The project has already attracted attention beyond academia. It has been selected for the Top 1000 Innovators of Poland in Silicon Valley programme, which supports initiatives with global impact. Media outlets in Luxembourg have summarised the findings with provocative headlines such as “AI better than humans on moral issues”. The headline is tempting, but the reality is more nuanced.
So… does AI have a “better conscience” than humans?
No. Artificial intelligence has no conscience at all. It does not feel guilt, shame or empathy. It does not lose sleep over hurting someone. It is an algorithm trained on statistical patterns in human data. Yet in well defined tasks such as recognising moral signals in text, AI can be more consistent, more vigilant and less prone to fatigue than the average internet user. It can be less affected by boredom, cynicism or the habit of simply scrolling past. It can say “there is a problem here” at moments when we might prefer to shrug and move on.

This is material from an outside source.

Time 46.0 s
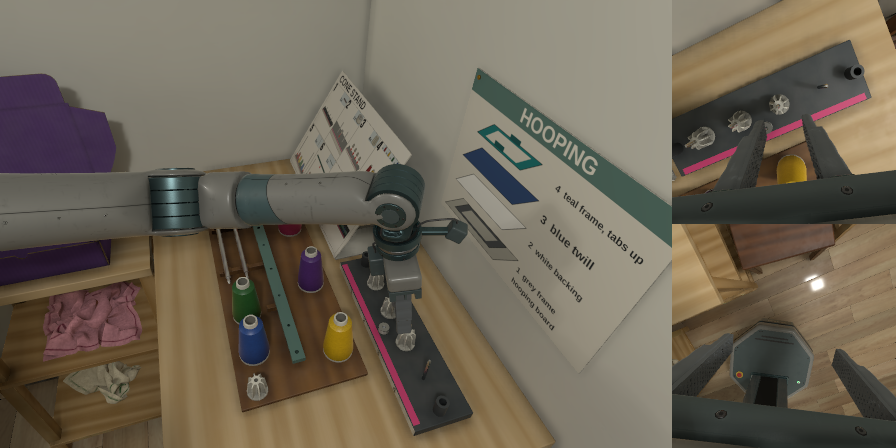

The paradox is that these results tell us as much about ourselves as they do about AI. Language models absorb our best moral intuitions, distilled from vast numbers of examples and shaped by rigorous methodology, and then reflect them back to us. At the same time, they reveal our limitations: limited attention, limited time, limited patience.
The work of Landowska and Skórski is therefore not a manifesto proclaiming the moral superiority of machines. It is a proposal to use AI as a mirror for our own values. An imperfect mirror, but a useful one. Not to replace conscience, but to reveal where our own has blind spots and where we too easily look away.
And perhaps that is the most important question this research leaves us with: not whether AI is better at recognising moral signals, but when and why we ourselves stopped noticing so many of them.